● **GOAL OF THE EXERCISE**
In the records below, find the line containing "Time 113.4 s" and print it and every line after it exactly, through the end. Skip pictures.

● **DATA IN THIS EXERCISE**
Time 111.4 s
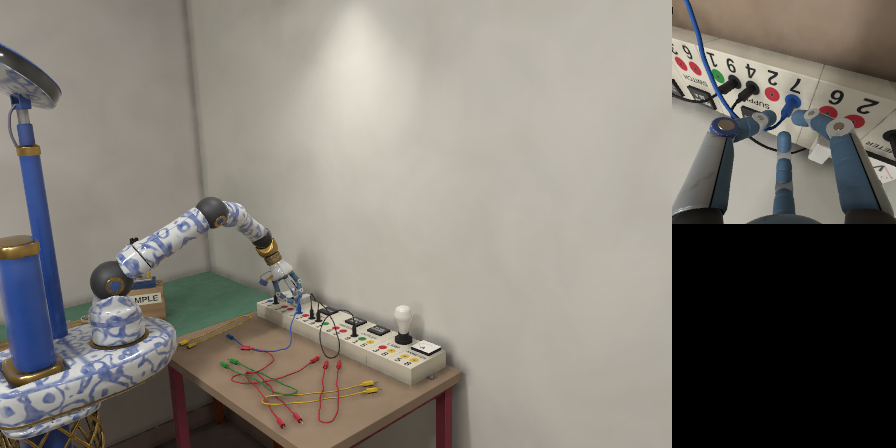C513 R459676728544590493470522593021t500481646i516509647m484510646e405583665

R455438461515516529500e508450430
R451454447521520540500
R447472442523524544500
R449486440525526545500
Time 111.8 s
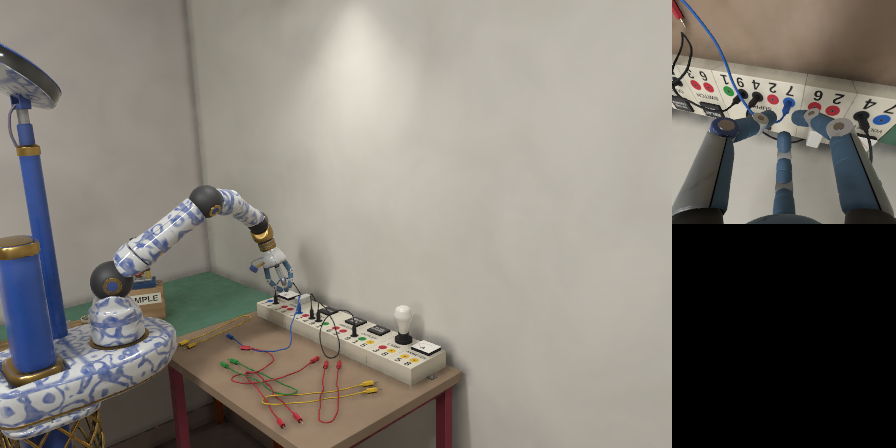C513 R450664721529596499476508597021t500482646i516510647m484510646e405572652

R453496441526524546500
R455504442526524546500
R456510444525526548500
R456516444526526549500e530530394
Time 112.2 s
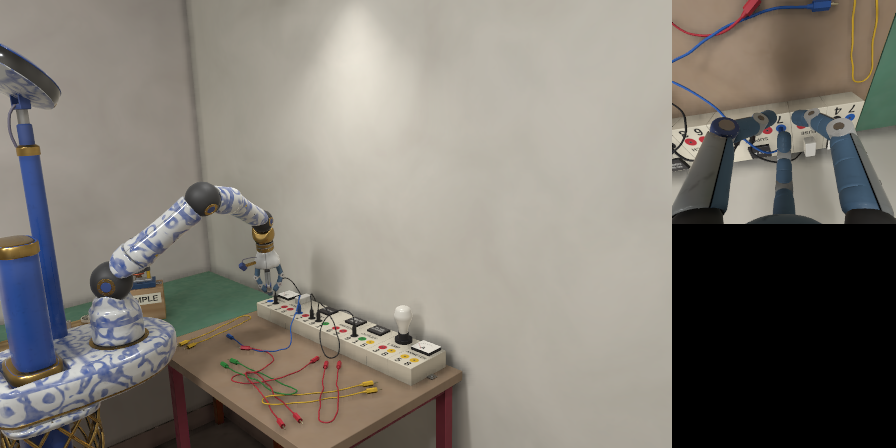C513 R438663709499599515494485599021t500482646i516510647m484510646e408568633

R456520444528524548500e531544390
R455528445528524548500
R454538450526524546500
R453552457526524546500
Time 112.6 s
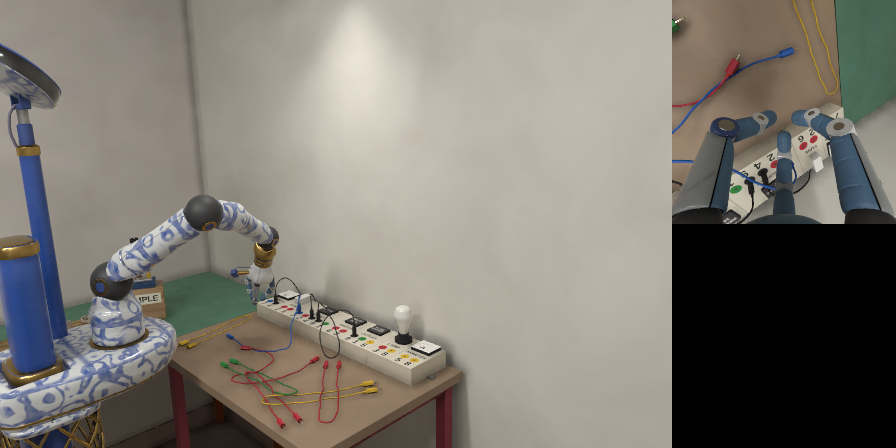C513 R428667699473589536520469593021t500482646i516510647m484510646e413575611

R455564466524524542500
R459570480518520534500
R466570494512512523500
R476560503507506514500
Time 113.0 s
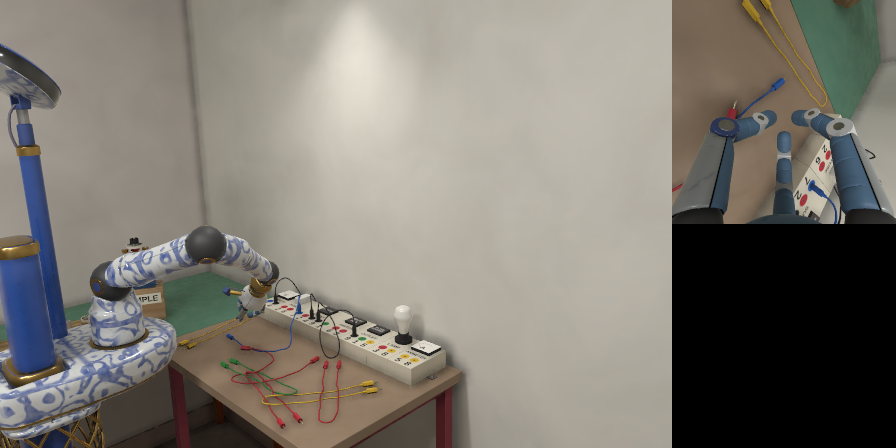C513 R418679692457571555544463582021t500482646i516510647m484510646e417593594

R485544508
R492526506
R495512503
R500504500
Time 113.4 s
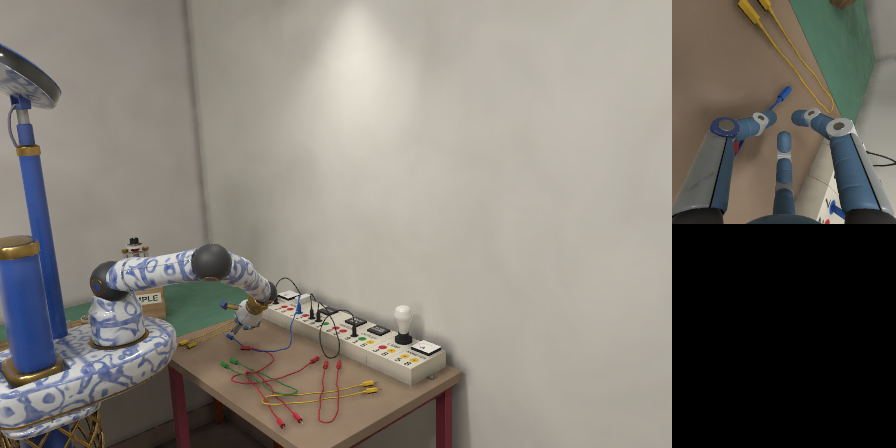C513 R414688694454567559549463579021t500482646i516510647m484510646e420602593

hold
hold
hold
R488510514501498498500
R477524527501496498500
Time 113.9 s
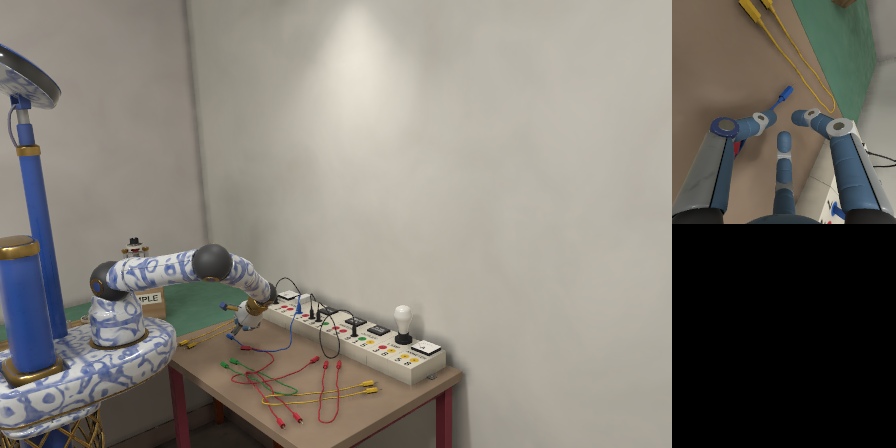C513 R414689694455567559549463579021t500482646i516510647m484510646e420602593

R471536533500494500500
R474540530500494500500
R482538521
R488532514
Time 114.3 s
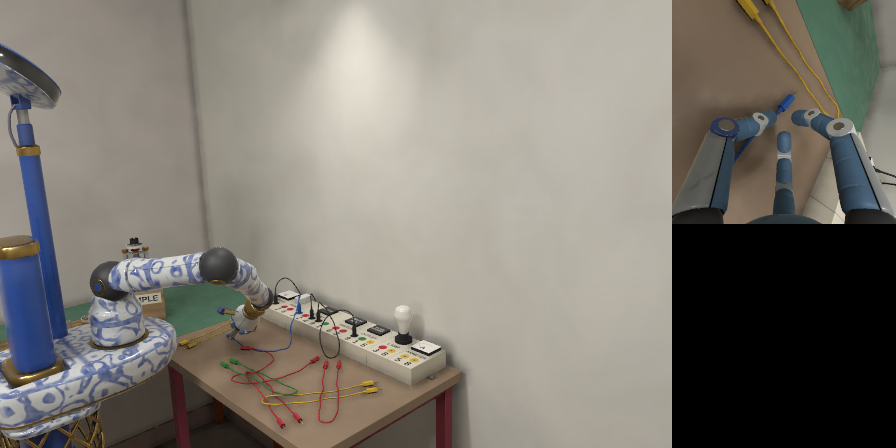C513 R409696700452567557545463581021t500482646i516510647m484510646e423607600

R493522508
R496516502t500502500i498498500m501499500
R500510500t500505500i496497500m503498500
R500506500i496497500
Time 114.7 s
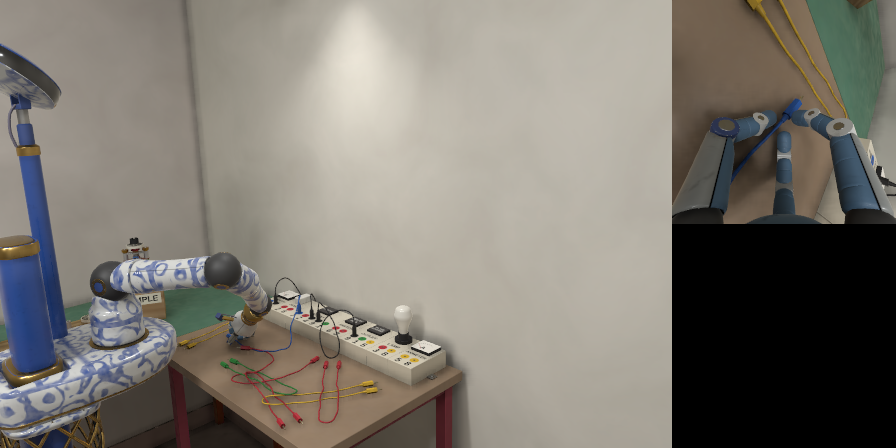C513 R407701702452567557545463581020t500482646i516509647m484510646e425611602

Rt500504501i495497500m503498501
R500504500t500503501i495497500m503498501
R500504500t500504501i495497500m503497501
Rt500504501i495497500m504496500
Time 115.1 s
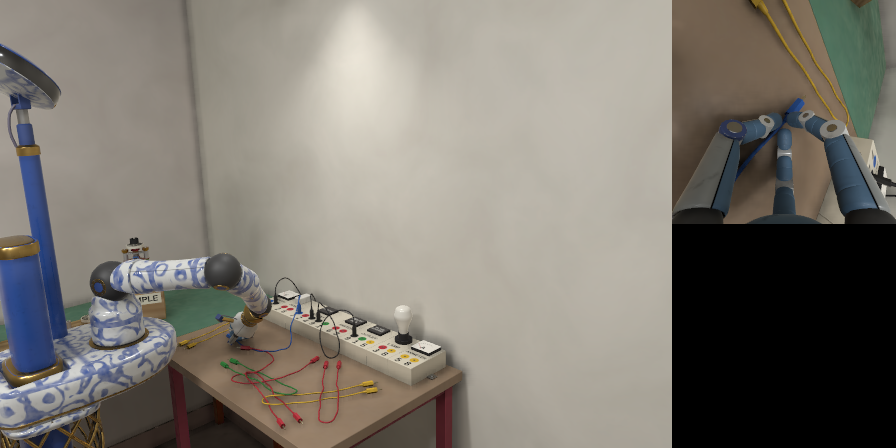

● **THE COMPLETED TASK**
Time 113.4 s
C513 R414688694454567559549463579021t500482646i516510647m484510646e420602593

hold
hold
hold
R488510514501498498500
R477524527501496498500
Time 113.9 s
C513 R414689694455567559549463579021t500482646i516510647m484510646e420602593

R471536533500494500500
R474540530500494500500
R482538521
R488532514
Time 114.3 s
C513 R409696700452567557545463581021t500482646i516510647m484510646e423607600

R493522508
R496516502t500502500i498498500m501499500
R500510500t500505500i496497500m503498500
R500506500i496497500
Time 114.7 s
C513 R407701702452567557545463581020t500482646i516509647m484510646e425611602

Rt500504501i495497500m503498501
R500504500t500503501i495497500m503498501
R500504500t500504501i495497500m503497501
Rt500504501i495497500m504496500
Time 115.1 s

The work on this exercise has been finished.